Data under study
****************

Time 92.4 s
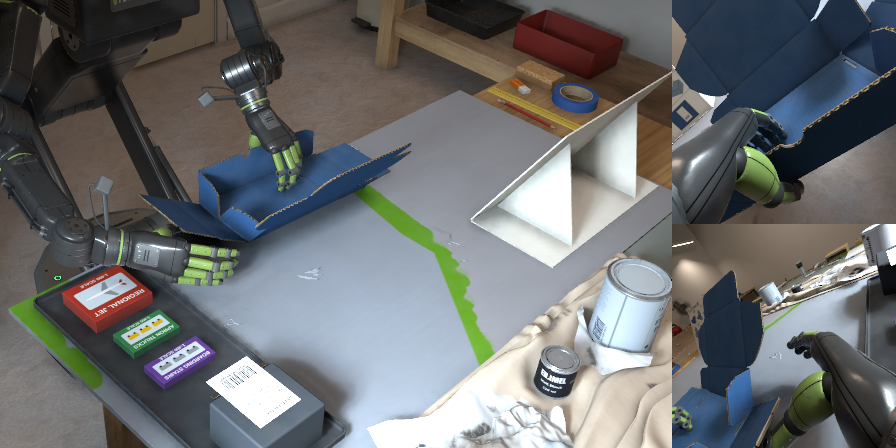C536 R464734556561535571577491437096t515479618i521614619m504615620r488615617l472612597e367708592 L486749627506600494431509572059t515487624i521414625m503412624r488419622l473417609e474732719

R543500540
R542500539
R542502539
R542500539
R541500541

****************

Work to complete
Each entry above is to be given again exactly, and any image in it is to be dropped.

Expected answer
Time 92.4 s
C536 R464734556561535571577491437096t515479618i521614619m504615620r488615617l472612597e367708592 L486749627506600494431509572059t515487624i521414625m503412624r488419622l473417609e474732719

R543500540
R542500539
R542502539
R542500539
R541500541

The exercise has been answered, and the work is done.